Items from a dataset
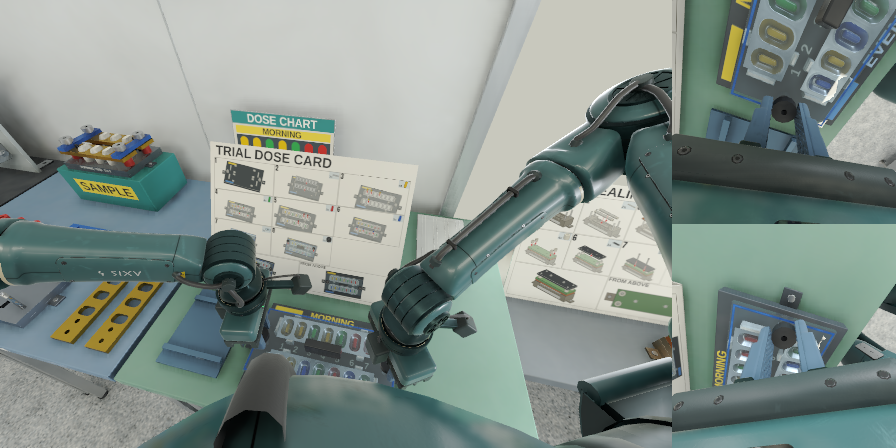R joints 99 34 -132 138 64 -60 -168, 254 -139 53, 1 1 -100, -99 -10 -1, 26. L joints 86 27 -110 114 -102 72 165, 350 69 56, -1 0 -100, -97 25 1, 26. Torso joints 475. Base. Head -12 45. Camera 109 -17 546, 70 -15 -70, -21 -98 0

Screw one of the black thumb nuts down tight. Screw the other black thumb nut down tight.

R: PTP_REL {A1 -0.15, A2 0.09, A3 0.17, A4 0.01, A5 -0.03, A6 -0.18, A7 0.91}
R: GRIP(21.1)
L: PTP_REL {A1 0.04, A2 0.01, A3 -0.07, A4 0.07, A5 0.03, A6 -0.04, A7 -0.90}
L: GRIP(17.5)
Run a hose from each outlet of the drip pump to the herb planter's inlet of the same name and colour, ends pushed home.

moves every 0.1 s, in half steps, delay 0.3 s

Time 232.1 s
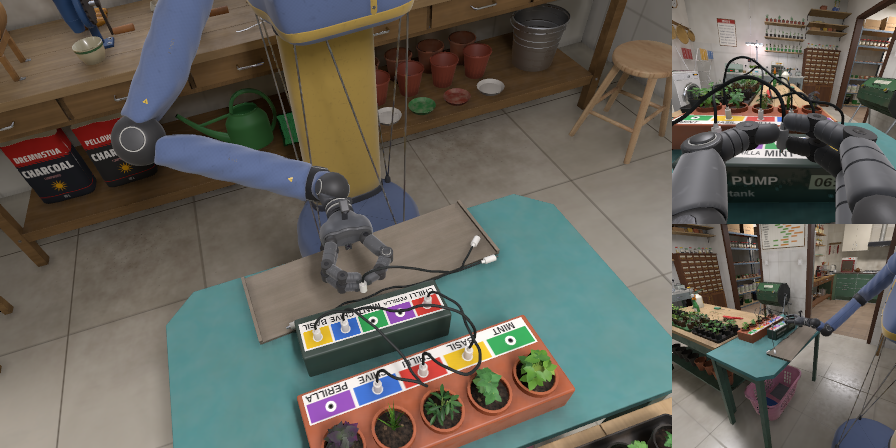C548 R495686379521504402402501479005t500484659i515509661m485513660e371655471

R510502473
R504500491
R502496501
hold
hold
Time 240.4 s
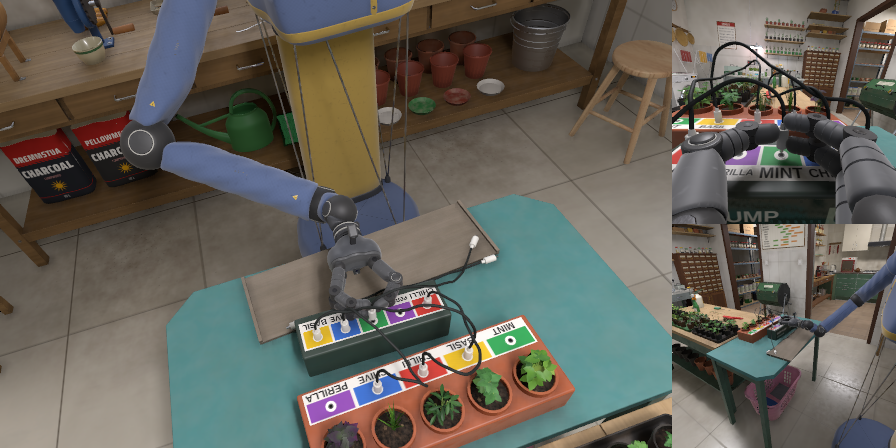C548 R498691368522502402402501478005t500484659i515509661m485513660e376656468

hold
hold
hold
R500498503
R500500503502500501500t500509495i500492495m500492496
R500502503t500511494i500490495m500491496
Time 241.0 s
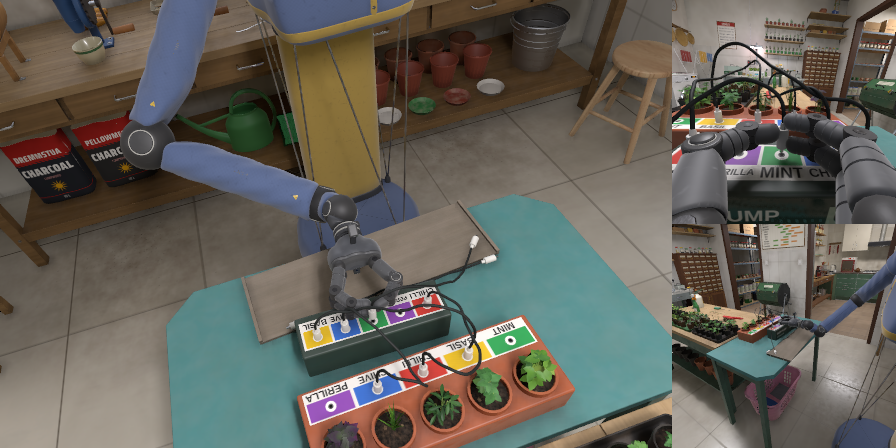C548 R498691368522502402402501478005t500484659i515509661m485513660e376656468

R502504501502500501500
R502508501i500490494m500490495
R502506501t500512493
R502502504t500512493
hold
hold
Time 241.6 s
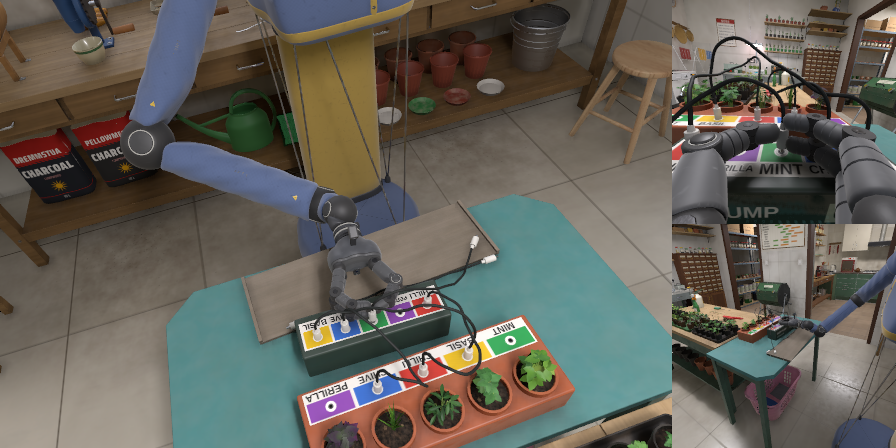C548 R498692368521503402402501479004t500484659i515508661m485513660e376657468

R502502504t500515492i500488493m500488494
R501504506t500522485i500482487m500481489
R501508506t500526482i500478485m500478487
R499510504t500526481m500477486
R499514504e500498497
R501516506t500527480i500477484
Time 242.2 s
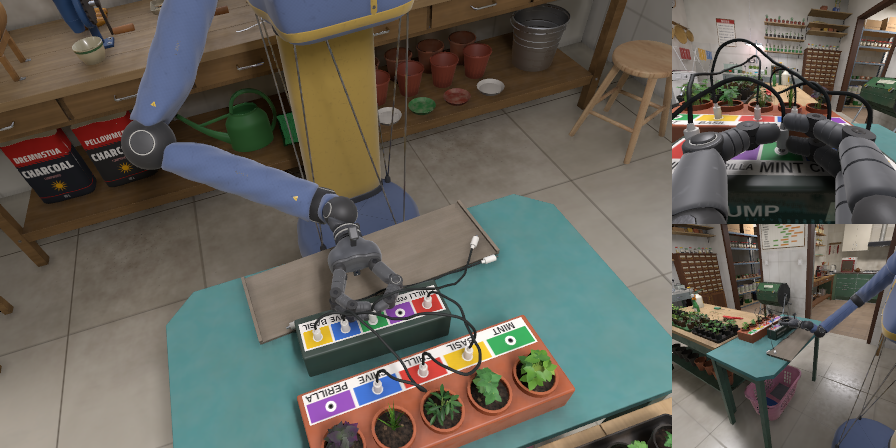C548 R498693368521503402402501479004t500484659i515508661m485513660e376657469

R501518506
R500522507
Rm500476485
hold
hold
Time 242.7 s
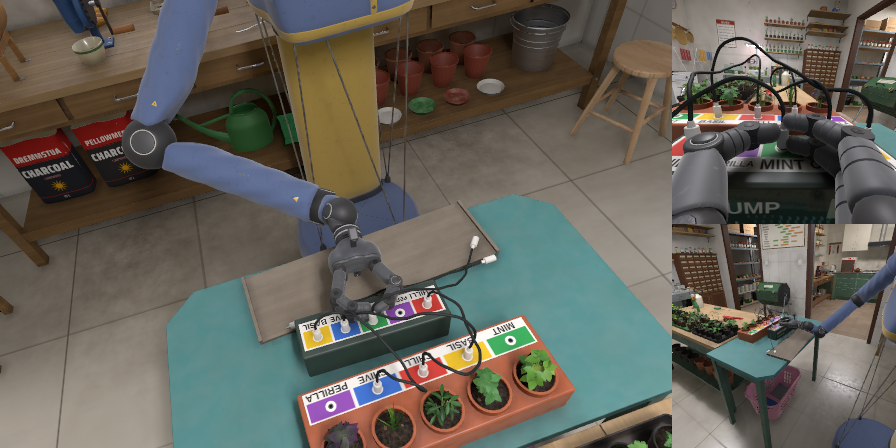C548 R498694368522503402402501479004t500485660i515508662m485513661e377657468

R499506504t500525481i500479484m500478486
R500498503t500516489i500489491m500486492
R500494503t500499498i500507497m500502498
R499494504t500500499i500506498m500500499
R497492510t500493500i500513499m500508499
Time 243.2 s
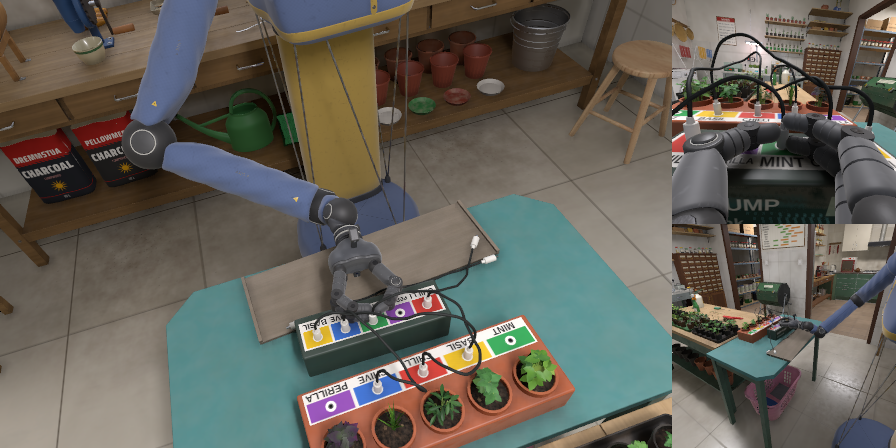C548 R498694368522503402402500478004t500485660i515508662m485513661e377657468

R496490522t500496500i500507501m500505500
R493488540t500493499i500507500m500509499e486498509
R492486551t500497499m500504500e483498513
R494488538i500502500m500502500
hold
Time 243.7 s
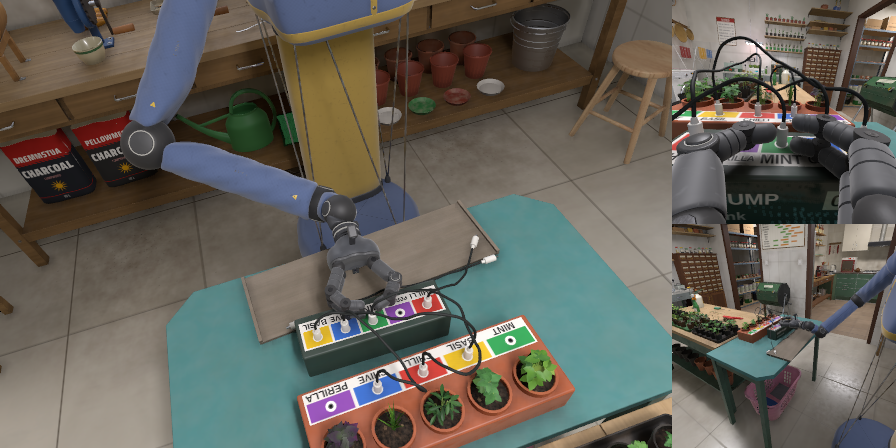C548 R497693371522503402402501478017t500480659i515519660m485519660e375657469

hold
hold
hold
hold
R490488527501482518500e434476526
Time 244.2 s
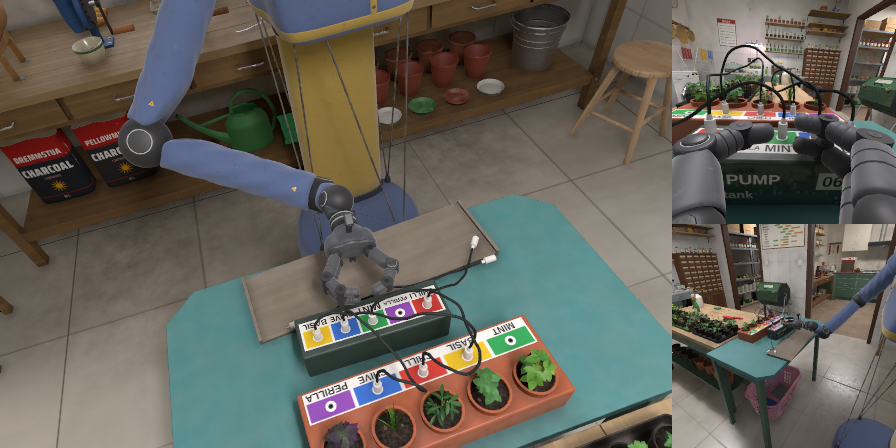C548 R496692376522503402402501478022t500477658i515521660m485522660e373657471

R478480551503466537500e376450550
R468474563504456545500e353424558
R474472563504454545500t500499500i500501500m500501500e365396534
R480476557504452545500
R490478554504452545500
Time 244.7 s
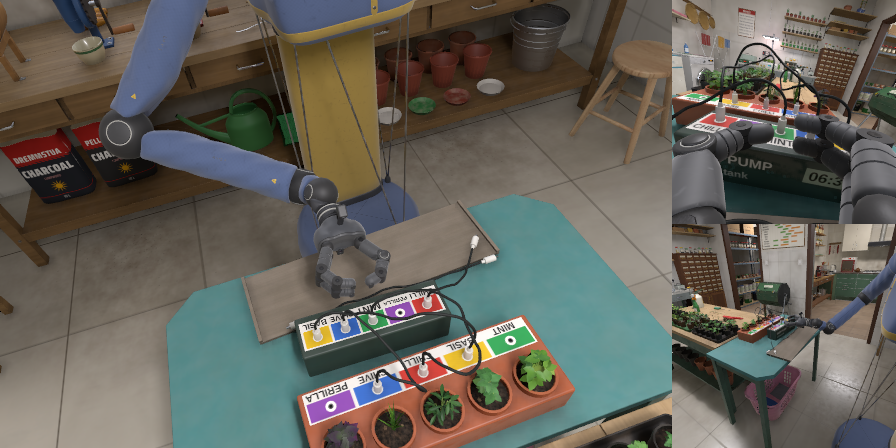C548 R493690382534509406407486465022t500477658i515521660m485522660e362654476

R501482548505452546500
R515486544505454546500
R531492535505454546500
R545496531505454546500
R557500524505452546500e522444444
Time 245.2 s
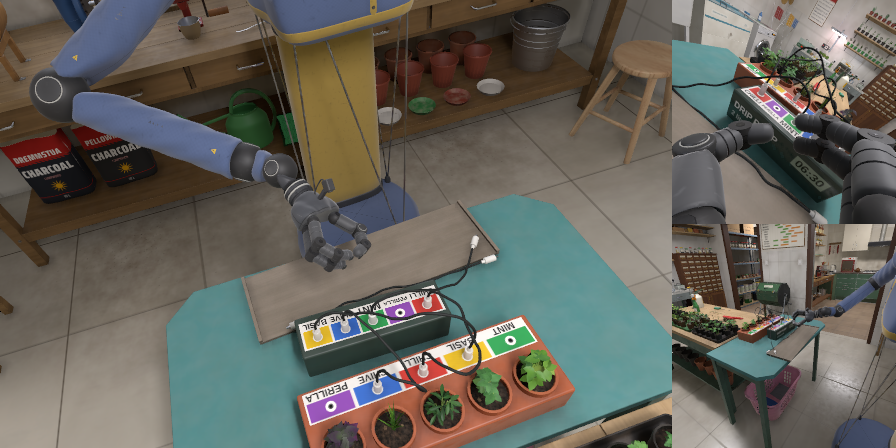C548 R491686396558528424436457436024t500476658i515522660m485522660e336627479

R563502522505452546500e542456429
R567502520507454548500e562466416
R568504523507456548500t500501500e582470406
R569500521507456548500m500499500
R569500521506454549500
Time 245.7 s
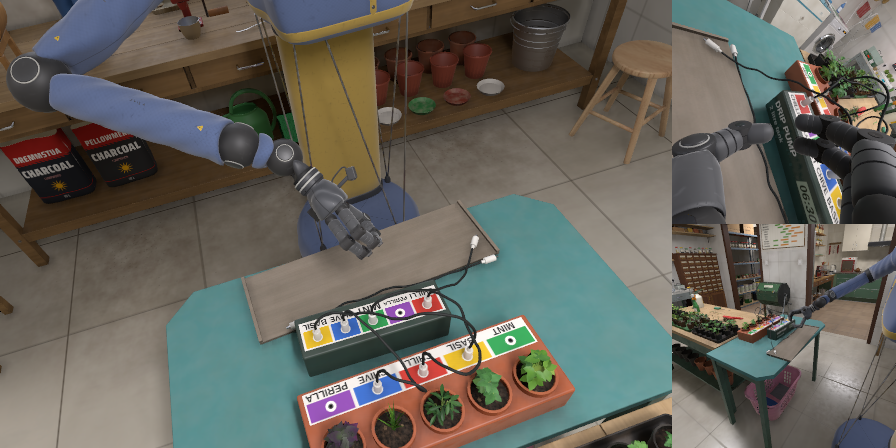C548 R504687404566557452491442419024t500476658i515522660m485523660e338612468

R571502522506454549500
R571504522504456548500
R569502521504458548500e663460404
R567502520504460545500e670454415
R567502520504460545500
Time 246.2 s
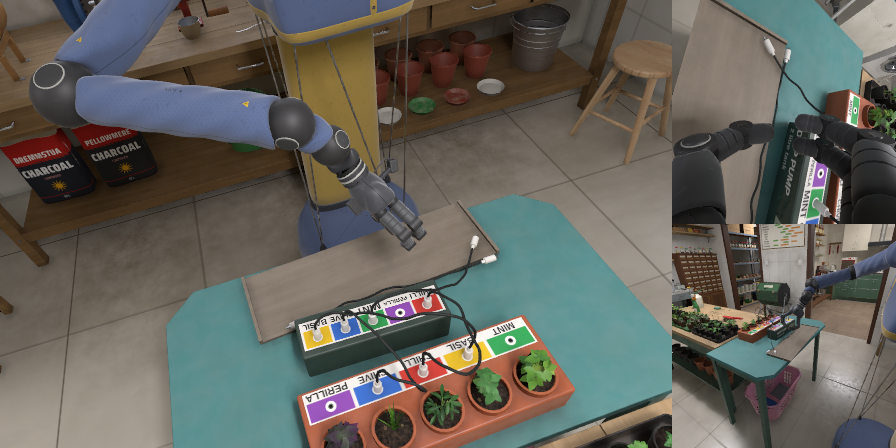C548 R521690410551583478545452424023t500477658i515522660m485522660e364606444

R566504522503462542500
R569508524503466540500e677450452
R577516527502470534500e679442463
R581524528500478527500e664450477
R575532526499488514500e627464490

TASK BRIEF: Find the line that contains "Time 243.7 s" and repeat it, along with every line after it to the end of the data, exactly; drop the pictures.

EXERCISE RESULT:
Time 243.7 s
C548 R497693371522503402402501478017t500480659i515519660m485519660e375657469

hold
hold
hold
hold
R490488527501482518500e434476526
Time 244.2 s
C548 R496692376522503402402501478022t500477658i515521660m485522660e373657471

R478480551503466537500e376450550
R468474563504456545500e353424558
R474472563504454545500t500499500i500501500m500501500e365396534
R480476557504452545500
R490478554504452545500
Time 244.7 s
C548 R493690382534509406407486465022t500477658i515521660m485522660e362654476

R501482548505452546500
R515486544505454546500
R531492535505454546500
R545496531505454546500
R557500524505452546500e522444444
Time 245.2 s
C548 R491686396558528424436457436024t500476658i515522660m485522660e336627479

R563502522505452546500e542456429
R567502520507454548500e562466416
R568504523507456548500t500501500e582470406
R569500521507456548500m500499500
R569500521506454549500
Time 245.7 s
C548 R504687404566557452491442419024t500476658i515522660m485523660e338612468

R571502522506454549500
R571504522504456548500
R569502521504458548500e663460404
R567502520504460545500e670454415
R567502520504460545500
Time 246.2 s
C548 R521690410551583478545452424023t500477658i515522660m485522660e364606444

R566504522503462542500
R569508524503466540500e677450452
R577516527502470534500e679442463
R581524528500478527500e664450477
R575532526499488514500e627464490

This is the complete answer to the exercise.